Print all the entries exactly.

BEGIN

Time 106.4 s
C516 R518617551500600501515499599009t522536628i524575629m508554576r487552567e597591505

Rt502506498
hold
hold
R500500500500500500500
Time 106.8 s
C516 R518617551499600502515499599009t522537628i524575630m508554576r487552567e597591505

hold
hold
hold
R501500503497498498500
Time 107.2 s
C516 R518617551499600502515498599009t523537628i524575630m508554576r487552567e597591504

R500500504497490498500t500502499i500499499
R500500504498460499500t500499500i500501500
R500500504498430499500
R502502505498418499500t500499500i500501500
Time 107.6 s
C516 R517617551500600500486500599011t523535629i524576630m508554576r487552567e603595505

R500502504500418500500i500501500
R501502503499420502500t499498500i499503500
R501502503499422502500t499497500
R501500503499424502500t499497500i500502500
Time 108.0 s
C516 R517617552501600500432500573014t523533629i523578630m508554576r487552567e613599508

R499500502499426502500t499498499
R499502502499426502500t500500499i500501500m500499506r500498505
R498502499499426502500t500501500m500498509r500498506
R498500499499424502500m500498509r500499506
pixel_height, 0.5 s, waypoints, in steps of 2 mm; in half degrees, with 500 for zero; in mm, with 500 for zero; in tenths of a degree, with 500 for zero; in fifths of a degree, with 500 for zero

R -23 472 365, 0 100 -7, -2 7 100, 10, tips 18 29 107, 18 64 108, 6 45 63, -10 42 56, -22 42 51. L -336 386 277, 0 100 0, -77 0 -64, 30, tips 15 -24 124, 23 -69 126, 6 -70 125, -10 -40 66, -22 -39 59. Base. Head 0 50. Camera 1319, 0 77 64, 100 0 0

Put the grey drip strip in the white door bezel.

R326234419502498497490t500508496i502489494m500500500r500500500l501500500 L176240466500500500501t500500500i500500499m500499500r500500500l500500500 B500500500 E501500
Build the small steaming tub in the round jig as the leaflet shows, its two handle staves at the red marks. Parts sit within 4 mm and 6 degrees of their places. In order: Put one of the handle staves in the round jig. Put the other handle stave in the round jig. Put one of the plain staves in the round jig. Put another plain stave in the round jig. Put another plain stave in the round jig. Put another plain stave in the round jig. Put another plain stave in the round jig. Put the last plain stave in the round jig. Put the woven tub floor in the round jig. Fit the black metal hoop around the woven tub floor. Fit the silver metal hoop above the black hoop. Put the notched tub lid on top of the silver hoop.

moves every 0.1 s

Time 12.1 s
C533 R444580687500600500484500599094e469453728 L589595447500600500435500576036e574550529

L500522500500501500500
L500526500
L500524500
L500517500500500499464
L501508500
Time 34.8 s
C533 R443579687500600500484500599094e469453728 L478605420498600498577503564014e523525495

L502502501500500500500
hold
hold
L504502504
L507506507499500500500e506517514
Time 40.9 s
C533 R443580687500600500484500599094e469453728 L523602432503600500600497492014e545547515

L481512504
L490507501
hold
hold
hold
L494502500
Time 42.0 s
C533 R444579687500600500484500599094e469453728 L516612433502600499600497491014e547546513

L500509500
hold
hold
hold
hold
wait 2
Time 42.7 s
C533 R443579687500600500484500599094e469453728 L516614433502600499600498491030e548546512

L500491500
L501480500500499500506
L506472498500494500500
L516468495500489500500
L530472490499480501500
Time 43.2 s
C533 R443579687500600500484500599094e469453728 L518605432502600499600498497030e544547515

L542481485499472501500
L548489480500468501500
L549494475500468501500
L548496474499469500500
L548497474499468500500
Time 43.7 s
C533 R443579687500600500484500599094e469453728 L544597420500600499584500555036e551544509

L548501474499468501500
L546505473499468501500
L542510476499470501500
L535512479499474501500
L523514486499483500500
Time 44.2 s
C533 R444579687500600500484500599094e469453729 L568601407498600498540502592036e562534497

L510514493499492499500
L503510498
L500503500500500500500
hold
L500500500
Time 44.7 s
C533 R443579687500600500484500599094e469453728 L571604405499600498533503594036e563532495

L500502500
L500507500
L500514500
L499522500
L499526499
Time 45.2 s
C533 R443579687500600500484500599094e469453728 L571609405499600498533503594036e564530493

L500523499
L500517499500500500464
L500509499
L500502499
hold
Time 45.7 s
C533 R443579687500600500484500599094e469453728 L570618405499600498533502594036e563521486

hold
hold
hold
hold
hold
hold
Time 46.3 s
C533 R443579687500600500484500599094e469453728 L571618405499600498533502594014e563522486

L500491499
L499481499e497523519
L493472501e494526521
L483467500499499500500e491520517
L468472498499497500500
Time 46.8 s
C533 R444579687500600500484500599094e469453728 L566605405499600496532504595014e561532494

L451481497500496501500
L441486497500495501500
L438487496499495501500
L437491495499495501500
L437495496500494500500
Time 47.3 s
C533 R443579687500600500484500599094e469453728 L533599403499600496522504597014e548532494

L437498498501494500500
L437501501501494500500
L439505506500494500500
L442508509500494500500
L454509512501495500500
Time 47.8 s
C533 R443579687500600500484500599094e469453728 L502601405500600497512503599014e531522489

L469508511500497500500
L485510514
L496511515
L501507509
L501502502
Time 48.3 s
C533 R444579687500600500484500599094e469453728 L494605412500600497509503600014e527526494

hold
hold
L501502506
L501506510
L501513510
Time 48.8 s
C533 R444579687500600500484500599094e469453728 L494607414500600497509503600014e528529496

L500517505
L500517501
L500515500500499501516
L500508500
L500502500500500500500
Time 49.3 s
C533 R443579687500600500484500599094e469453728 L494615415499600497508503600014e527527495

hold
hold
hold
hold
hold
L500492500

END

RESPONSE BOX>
Time 106.4 s
C516 R518617551500600501515499599009t522536628i524575629m508554576r487552567e597591505

Rt502506498
hold
hold
R500500500500500500500
Time 106.8 s
C516 R518617551499600502515499599009t522537628i524575630m508554576r487552567e597591505

hold
hold
hold
R501500503497498498500
Time 107.2 s
C516 R518617551499600502515498599009t523537628i524575630m508554576r487552567e597591504

R500500504497490498500t500502499i500499499
R500500504498460499500t500499500i500501500
R500500504498430499500
R502502505498418499500t500499500i500501500
Time 107.6 s
C516 R517617551500600500486500599011t523535629i524576630m508554576r487552567e603595505

R500502504500418500500i500501500
R501502503499420502500t499498500i499503500
R501502503499422502500t499497500
R501500503499424502500t499497500i500502500
Time 108.0 s
C516 R517617552501600500432500573014t523533629i523578630m508554576r487552567e613599508

R499500502499426502500t499498499
R499502502499426502500t500500499i500501500m500499506r500498505
R498502499499426502500t500501500m500498509r500498506
R498500499499424502500m500498509r500499506
pixel_height, 0.5 s, waypoints, in steps of 2 mm; in half degrees, with 500 for zero; in mm, with 500 for zero; in tenths of a degree, with 500 for zero; in fifths of a degree, with 500 for zero

R -23 472 365, 0 100 -7, -2 7 100, 10, tips 18 29 107, 18 64 108, 6 45 63, -10 42 56, -22 42 51. L -336 386 277, 0 100 0, -77 0 -64, 30, tips 15 -24 124, 23 -69 126, 6 -70 125, -10 -40 66, -22 -39 59. Base. Head 0 50. Camera 1319, 0 77 64, 100 0 0

Put the grey drip strip in the white door bezel.

R326234419502498497490t500508496i502489494m500500500r500500500l501500500 L176240466500500500501t500500500i500500499m500499500r500500500l500500500 B500500500 E501500
Build the small steaming tub in the round jig as the leaflet shows, its two handle staves at the red marks. Parts sit within 4 mm and 6 degrees of their places. In order: Put one of the handle staves in the round jig. Put the other handle stave in the round jig. Put one of the plain staves in the round jig. Put another plain stave in the round jig. Put another plain stave in the round jig. Put another plain stave in the round jig. Put another plain stave in the round jig. Put the last plain stave in the round jig. Put the woven tub floor in the round jig. Fit the black metal hoop around the woven tub floor. Fit the silver metal hoop above the black hoop. Put the notched tub lid on top of the silver hoop.

moves every 0.1 s

Time 12.1 s
C533 R444580687500600500484500599094e469453728 L589595447500600500435500576036e574550529

L500522500500501500500
L500526500
L500524500
L500517500500500499464
L501508500
Time 34.8 s
C533 R443579687500600500484500599094e469453728 L478605420498600498577503564014e523525495

L502502501500500500500
hold
hold
L504502504
L507506507499500500500e506517514
Time 40.9 s
C533 R443580687500600500484500599094e469453728 L523602432503600500600497492014e545547515

L481512504
L490507501
hold
hold
hold
L494502500
Time 42.0 s
C533 R444579687500600500484500599094e469453728 L516612433502600499600497491014e547546513

L500509500
hold
hold
hold
hold
wait 2
Time 42.7 s
C533 R443579687500600500484500599094e469453728 L516614433502600499600498491030e548546512

L500491500
L501480500500499500506
L506472498500494500500
L516468495500489500500
L530472490499480501500
Time 43.2 s
C533 R443579687500600500484500599094e469453728 L518605432502600499600498497030e544547515

L542481485499472501500
L548489480500468501500
L549494475500468501500
L548496474499469500500
L548497474499468500500
Time 43.7 s
C533 R443579687500600500484500599094e469453728 L544597420500600499584500555036e551544509

L548501474499468501500
L546505473499468501500
L542510476499470501500
L535512479499474501500
L523514486499483500500
Time 44.2 s
C533 R444579687500600500484500599094e469453729 L568601407498600498540502592036e562534497

L510514493499492499500
L503510498
L500503500500500500500
hold
L500500500
Time 44.7 s
C533 R443579687500600500484500599094e469453728 L571604405499600498533503594036e563532495

L500502500
L500507500
L500514500
L499522500
L499526499
Time 45.2 s
C533 R443579687500600500484500599094e469453728 L571609405499600498533503594036e564530493

L500523499
L500517499500500500464
L500509499
L500502499
hold
Time 45.7 s
C533 R443579687500600500484500599094e469453728 L570618405499600498533502594036e563521486

hold
hold
hold
hold
hold
hold
Time 46.3 s
C533 R443579687500600500484500599094e469453728 L571618405499600498533502594014e563522486

L500491499
L499481499e497523519
L493472501e494526521
L483467500499499500500e491520517
L468472498499497500500
Time 46.8 s
C533 R444579687500600500484500599094e469453728 L566605405499600496532504595014e561532494

L451481497500496501500
L441486497500495501500
L438487496499495501500
L437491495499495501500
L437495496500494500500
Time 47.3 s
C533 R443579687500600500484500599094e469453728 L533599403499600496522504597014e548532494

L437498498501494500500
L437501501501494500500
L439505506500494500500
L442508509500494500500
L454509512501495500500
Time 47.8 s
C533 R443579687500600500484500599094e469453728 L502601405500600497512503599014e531522489

L469508511500497500500
L485510514
L496511515
L501507509
L501502502
Time 48.3 s
C533 R444579687500600500484500599094e469453728 L494605412500600497509503600014e527526494

hold
hold
L501502506
L501506510
L501513510
Time 48.8 s
C533 R444579687500600500484500599094e469453728 L494607414500600497509503600014e528529496

L500517505
L500517501
L500515500500499501516
L500508500
L500502500500500500500
Time 49.3 s
C533 R443579687500600500484500599094e469453728 L494615415499600497508503600014e527527495

hold
hold
hold
hold
hold
L500492500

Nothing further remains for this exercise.